Proposal
Milestone 2
Goals
The goals of this milestone are as follows:
Discuss topics you’re interested in investigating and find data sets on those topics.
Identify 3 data sets you’re interested in potentially using for the project.
Get these datasets into Python.
Write up reasons and justifications for why you want to work with these datasets.
Review your team contract.
You must use one of the data sets in the proposal for the final project, unless instructed otherwise when given feedback.
Finding a dataset
Criteria for datasets
The data sets should meet the following criteria:
At least 500 observations
At least 8 columns
At least 6 of the columns must be useful and unique explanatory variables.
- Identifier variables such as “name”, “social security number”, etc. are not useful explanatory variables.
- If you have multiple columns with the same information (e.g. “state abbreviation” and “state name”), then they are not unique explanatory variables.
You may not use data that has previously been used in any course materials, or any derivation of data that has been used in course materials.
You can curate one of your datasets via web scraping.
Please ask a member of the teaching team if you’re unsure whether your data set meets the criteria.
If you set your hearts on a dataset that has fewer observations or variables than what’s suggested here, that might still be ok; use these numbers as guidance for a successful proposal, not as minimum requirements.
Resources for datasets
You can find data wherever you like, but here are some recommendations to get you started.
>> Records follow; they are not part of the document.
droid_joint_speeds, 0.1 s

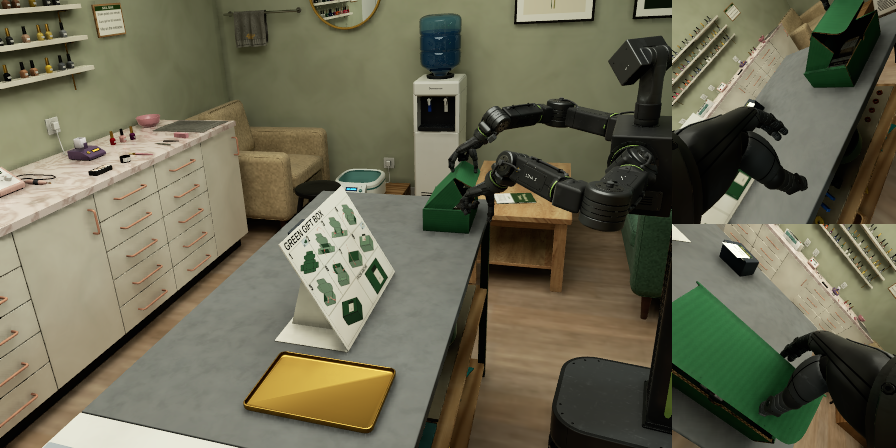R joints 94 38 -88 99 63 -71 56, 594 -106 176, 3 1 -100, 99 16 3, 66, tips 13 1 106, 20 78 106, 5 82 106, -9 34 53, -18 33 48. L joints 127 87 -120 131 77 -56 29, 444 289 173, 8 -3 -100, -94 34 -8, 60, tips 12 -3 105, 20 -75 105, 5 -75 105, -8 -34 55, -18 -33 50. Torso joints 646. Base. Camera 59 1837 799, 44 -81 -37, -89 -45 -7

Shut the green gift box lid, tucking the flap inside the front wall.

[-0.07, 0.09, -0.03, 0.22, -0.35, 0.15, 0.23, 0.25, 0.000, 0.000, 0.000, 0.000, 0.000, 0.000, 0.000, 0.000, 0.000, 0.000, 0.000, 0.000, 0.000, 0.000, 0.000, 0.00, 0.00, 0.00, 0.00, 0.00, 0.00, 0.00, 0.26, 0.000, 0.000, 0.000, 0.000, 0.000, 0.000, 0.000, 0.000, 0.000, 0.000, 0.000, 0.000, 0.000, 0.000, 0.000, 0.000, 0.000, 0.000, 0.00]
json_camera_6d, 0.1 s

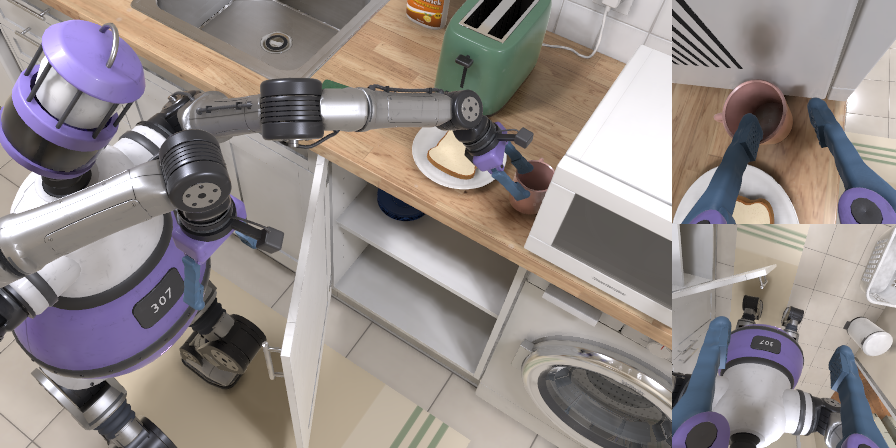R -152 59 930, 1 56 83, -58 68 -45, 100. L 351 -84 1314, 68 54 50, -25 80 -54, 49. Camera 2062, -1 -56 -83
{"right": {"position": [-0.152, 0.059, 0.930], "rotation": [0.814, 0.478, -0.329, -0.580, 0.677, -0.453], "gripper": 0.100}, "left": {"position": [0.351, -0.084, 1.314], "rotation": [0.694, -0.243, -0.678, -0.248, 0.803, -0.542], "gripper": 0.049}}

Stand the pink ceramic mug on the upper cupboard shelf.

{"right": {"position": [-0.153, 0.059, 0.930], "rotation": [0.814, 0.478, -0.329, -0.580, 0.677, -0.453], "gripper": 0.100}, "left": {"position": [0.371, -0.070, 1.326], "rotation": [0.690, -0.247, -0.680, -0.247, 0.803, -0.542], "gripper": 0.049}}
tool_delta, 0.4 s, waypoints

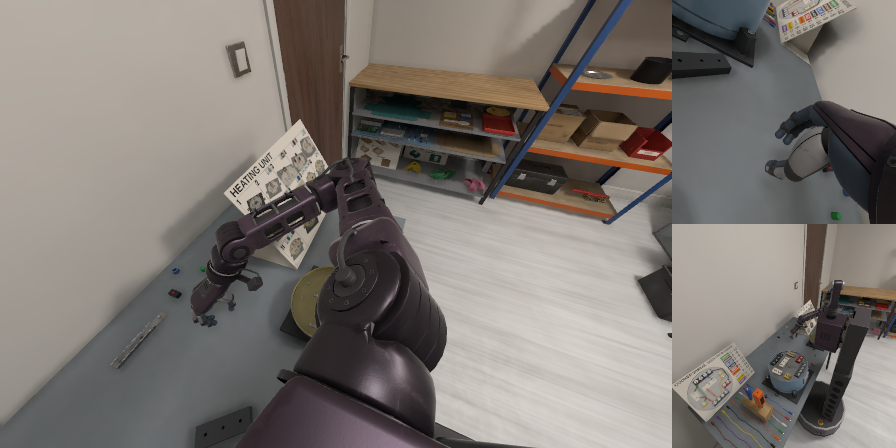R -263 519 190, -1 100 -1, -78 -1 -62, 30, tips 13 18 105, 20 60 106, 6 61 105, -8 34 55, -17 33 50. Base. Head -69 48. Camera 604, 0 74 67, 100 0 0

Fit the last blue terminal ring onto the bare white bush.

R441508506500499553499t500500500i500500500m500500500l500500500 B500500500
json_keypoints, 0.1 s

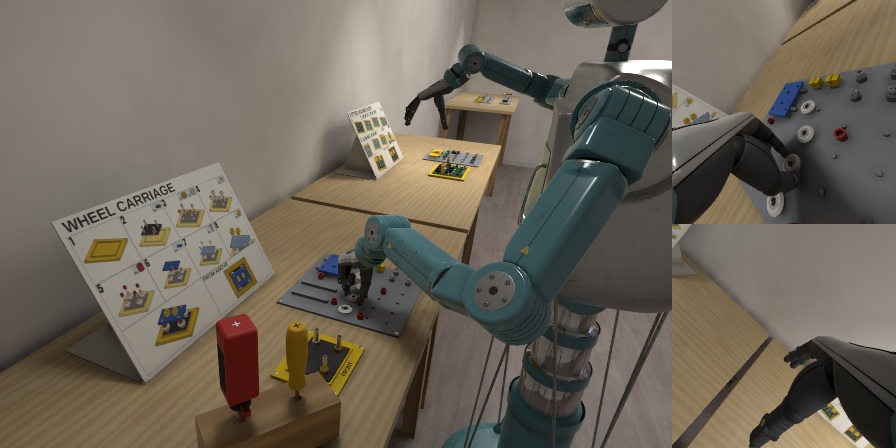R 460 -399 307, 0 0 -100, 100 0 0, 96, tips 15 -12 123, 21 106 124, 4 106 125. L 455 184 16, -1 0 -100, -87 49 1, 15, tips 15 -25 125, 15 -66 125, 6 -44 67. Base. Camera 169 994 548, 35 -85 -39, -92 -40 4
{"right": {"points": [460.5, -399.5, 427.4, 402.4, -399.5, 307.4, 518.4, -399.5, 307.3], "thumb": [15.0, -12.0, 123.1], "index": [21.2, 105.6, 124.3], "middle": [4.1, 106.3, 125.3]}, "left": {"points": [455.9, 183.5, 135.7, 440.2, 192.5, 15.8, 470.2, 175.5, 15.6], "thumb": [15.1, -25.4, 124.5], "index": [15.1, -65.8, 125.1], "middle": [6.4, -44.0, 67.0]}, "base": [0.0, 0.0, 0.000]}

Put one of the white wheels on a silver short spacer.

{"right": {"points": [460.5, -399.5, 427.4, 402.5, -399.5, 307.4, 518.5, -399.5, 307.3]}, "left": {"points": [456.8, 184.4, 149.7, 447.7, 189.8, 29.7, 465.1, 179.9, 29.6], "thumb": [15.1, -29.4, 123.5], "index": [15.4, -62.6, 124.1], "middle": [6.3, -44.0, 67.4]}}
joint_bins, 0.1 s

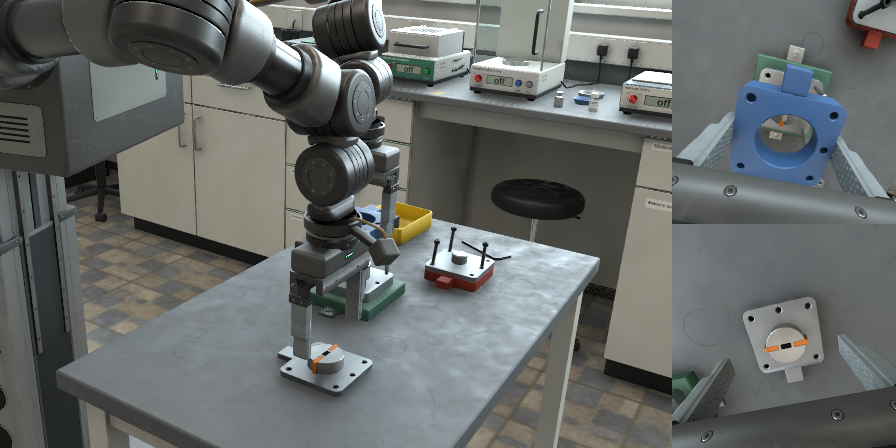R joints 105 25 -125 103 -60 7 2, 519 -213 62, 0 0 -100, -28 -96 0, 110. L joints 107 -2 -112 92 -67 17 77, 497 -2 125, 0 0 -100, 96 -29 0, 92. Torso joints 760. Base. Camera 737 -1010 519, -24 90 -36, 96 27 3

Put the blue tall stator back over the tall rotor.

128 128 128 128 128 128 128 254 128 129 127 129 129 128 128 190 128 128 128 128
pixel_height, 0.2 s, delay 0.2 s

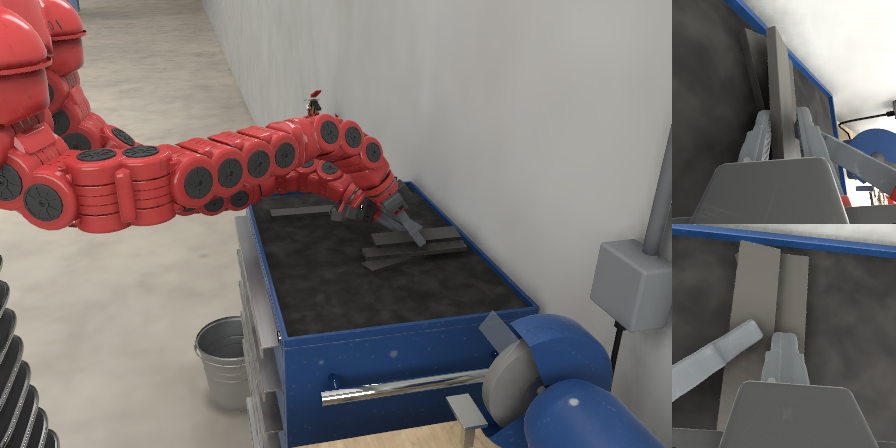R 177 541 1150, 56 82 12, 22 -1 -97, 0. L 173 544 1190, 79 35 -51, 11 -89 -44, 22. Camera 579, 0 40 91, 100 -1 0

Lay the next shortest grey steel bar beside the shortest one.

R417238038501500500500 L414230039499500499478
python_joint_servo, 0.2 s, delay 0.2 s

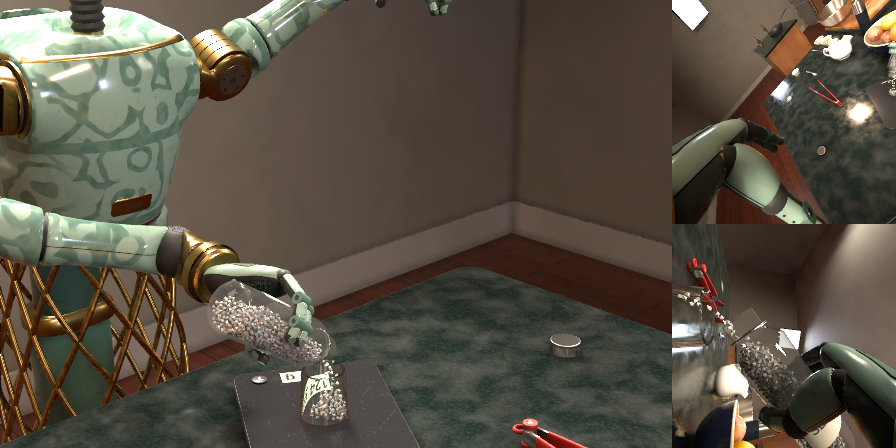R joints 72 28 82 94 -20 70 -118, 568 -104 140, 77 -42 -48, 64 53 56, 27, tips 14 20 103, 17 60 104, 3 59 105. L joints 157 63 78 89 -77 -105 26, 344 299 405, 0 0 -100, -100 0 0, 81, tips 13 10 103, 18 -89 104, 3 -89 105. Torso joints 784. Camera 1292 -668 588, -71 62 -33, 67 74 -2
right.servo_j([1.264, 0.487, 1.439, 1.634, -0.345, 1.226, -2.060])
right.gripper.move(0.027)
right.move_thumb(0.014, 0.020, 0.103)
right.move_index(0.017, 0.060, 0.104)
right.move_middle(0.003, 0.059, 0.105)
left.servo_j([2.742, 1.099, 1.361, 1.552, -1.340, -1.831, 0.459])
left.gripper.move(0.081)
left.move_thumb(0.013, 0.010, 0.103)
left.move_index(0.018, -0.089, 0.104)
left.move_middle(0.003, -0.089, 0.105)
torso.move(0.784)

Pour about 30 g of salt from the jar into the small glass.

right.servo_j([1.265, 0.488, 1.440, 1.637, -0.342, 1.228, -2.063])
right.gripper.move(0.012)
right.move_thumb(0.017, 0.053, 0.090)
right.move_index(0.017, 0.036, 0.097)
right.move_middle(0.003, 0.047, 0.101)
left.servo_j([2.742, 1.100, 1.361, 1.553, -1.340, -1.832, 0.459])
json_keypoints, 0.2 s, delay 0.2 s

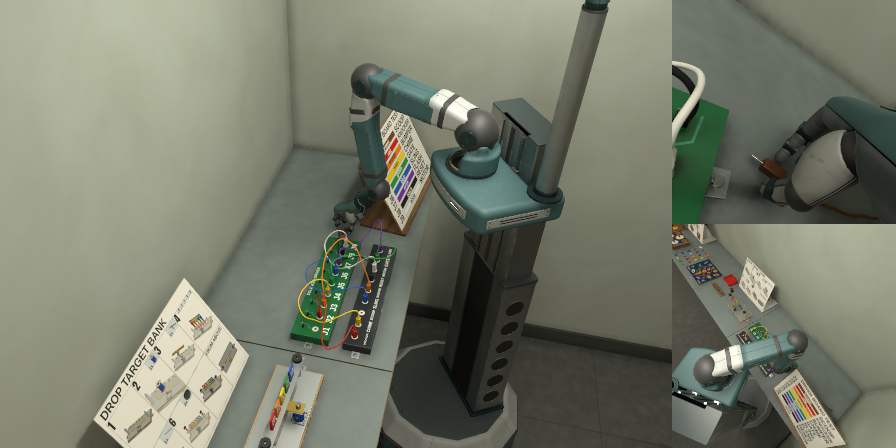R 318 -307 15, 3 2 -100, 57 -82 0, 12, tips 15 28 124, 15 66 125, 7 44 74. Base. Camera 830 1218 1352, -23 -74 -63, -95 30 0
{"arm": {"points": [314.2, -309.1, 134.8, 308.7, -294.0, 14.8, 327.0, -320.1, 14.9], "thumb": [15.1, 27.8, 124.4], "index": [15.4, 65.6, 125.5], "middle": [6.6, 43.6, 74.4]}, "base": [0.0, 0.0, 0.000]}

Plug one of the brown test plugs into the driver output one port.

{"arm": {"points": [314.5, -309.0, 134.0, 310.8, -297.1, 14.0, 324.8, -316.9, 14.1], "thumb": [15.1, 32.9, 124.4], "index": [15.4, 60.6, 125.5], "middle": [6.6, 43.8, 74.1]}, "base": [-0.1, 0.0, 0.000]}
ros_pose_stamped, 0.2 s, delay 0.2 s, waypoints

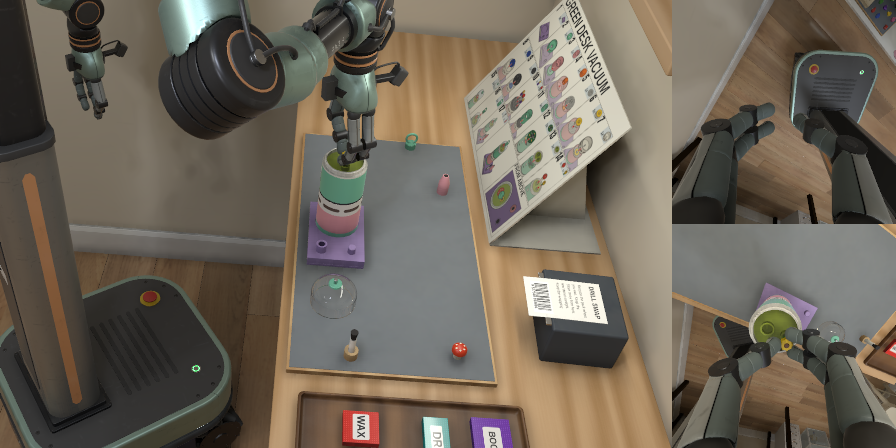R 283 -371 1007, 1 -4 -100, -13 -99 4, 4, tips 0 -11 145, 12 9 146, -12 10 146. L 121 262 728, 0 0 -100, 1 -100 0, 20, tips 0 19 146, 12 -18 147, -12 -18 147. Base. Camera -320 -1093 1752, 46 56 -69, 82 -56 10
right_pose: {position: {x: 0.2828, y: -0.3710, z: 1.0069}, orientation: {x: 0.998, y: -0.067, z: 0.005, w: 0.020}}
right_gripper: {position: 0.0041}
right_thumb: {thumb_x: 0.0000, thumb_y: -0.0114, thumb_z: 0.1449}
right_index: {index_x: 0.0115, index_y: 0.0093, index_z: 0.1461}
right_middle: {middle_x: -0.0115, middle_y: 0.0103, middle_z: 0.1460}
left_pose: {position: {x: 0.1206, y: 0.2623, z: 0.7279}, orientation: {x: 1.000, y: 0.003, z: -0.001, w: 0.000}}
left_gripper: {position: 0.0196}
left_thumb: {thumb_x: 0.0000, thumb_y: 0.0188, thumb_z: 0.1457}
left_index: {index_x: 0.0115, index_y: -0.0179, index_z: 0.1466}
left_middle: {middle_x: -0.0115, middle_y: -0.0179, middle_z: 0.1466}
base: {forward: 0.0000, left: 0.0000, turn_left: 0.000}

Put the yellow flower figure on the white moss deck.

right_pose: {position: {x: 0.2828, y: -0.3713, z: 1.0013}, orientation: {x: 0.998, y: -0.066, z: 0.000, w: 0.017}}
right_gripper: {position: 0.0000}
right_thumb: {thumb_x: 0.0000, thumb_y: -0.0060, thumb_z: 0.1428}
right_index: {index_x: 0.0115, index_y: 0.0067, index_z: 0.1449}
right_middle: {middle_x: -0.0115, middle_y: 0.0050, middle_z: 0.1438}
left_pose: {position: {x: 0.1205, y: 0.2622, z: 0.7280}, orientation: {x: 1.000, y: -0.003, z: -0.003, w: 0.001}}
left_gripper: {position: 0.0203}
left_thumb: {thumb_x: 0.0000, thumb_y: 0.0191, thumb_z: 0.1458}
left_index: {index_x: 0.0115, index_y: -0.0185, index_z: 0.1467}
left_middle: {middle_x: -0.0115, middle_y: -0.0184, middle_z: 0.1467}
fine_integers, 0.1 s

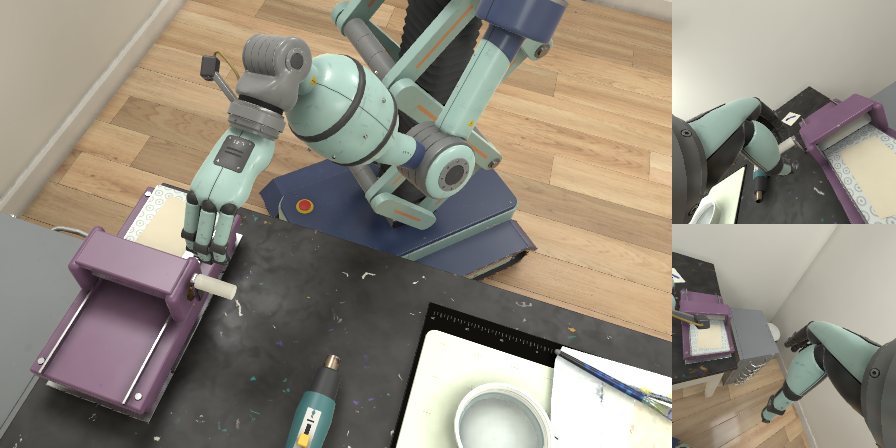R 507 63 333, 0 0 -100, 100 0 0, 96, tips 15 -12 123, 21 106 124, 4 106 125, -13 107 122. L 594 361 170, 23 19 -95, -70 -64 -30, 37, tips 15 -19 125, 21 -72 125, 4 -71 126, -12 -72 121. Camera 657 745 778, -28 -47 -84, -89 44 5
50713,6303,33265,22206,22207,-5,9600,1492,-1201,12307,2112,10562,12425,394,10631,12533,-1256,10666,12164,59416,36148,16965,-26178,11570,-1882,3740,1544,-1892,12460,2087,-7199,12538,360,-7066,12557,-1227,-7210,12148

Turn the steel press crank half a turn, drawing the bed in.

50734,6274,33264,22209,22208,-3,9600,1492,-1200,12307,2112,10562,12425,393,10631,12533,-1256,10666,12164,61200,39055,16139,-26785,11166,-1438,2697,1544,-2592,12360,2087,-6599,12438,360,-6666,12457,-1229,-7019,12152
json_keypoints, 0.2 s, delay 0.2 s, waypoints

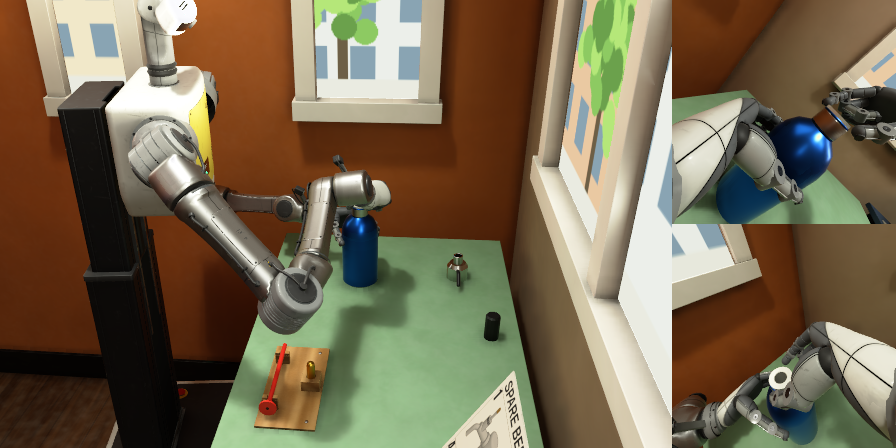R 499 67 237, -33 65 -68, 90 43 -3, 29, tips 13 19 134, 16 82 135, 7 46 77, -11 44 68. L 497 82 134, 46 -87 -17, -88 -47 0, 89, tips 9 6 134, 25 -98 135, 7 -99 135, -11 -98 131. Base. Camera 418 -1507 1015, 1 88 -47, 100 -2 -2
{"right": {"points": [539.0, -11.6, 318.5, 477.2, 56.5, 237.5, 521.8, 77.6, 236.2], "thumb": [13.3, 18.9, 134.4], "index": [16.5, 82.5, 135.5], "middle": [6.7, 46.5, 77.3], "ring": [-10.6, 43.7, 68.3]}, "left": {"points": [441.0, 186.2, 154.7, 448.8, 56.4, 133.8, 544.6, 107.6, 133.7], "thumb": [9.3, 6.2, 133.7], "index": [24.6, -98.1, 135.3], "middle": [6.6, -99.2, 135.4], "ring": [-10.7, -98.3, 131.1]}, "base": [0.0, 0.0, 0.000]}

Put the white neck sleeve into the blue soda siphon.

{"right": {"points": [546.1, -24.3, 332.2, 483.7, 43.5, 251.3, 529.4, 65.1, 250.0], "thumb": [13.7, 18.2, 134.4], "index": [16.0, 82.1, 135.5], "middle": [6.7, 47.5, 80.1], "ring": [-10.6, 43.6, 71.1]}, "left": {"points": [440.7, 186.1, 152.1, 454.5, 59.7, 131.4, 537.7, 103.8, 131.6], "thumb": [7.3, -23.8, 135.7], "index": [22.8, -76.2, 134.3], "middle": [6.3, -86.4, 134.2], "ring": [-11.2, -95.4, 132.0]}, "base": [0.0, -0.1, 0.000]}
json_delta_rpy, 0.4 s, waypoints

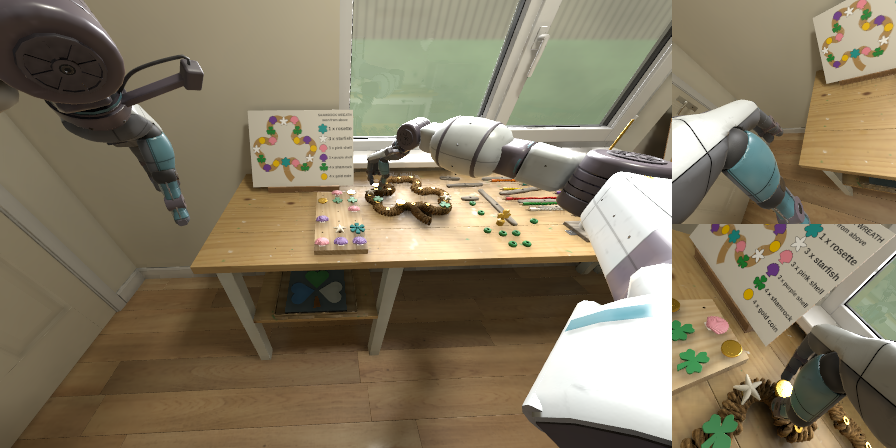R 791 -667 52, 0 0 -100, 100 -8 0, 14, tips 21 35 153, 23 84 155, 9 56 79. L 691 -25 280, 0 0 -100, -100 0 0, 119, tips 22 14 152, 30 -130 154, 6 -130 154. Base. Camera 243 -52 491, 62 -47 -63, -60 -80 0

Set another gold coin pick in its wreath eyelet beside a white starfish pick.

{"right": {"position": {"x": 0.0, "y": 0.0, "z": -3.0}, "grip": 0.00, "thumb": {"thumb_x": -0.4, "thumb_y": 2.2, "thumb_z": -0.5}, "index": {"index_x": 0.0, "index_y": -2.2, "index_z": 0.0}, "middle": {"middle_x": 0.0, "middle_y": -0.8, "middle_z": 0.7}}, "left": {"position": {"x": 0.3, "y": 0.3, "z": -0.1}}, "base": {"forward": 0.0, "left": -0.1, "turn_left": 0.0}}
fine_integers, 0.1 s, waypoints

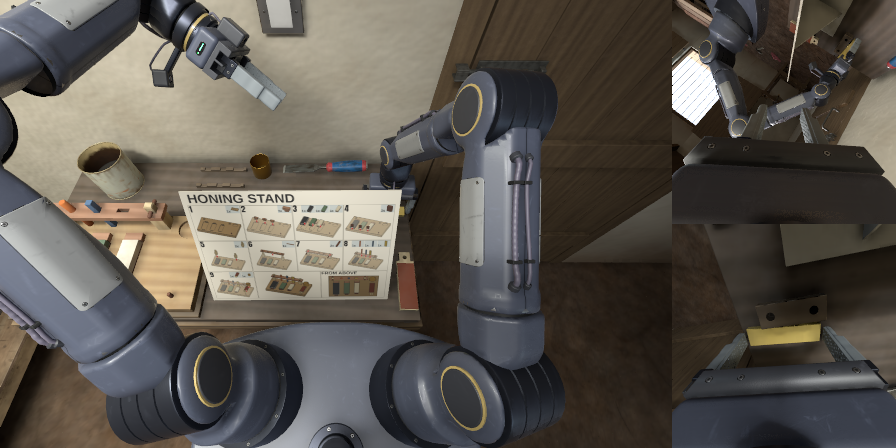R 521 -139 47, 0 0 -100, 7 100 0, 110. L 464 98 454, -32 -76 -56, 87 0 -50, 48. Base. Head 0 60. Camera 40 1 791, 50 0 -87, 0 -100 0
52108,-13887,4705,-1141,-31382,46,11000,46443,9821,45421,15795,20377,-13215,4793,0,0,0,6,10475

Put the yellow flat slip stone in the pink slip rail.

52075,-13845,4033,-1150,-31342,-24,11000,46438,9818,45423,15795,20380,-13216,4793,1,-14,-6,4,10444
You shouldn’t feel constrained to datasets that are already in a tidy format, you can start with data that needs cleaning and tidying, scrape data off the web, or collect your own data.
- Awesome public datasets
- Bikeshare data portal
- CDC
- Data.gov
- Data is Plural
- Durham Open Data Portal
- Edinburgh Open Data
- Election Studies
- European Statistics
- CORGIS: The Collection of Really Great, Interesting, Situated Datasets
- General Social Survey
- Google Dataset Search
- Harvard Dataverse
- International Monetary Fund
- IPUMS survey data from around the world
- Los Angeles Open Data
- NHS Scotland Open Data
- NYC OpenData
- Open access to Scotland’s official statistics
- Pew Research
- PRISM Data Archive Project
- Statistics Canada
- TidyTuesday
- The National Bureau of Economic Research
- UCI Machine Learning Repository
- UK Government Data
- UNICEF Data
- United Nations Data
- United Nations Statistics Division
- US Census Data
- US Government Data
- World Bank Data
- Youth Risk Behavior Surveillance System (YRBSS)
- FRED Economic Data
Components
For each data set, include the following:
Introduction and data
For each data set:
Identify the source of the data.
State when and how it was originally collected (by the original data curator, not necessarily how you found the data).
Write a brief description of the observations.
Address ethical concerns about the data, if any.
Research question
Your research question should contain at least three variables, and should be a mix of categorical and quantitative variables. When writing a research question, please think about the following:
What is your target population?
Is the question original?
Can the question be answered?
For each data set, include the following:
- A well formulated research question. (You may include more than one research question if you want to receive feedback on different ideas for your project. However, one per data set is required.)
- Statement on why this question is important.
- A description of the research topic along with a concise statement of your hypotheses on this topic.
- Identify the types of variables in your research question. Categorical? Quantitative?
Glimpse of data
For each data set:
- Place the file containing your data in the
data
folder of the project repo. - Use the
.head()
and.info()
functions to provide a glimpse of the data set.
Grading
Total | 10 pts |
---|---|
Introduction and data | 3 |
Research question | 3 |
Glimpse of data | 3 |
Workflow and formatting | 1 |
Each component will be graded as follows:
Meets expectations (full credit): All required elements are completed and are accurate. The narrative is written clearly, all tables and visualizations are nicely formatted, and the work would be presentable in a professional setting.
Close to expectations (half credit): There are some elements missing and/or inaccurate. There are some issues with formatting.
Does not meet expectations (no credit): Major elements missing. Work is not neatly formatted and would not be presentable in a professional setting.
It is critical to check feedback on your project proposal. Even if you earn full credit, it may not mean that your proposal is perfect.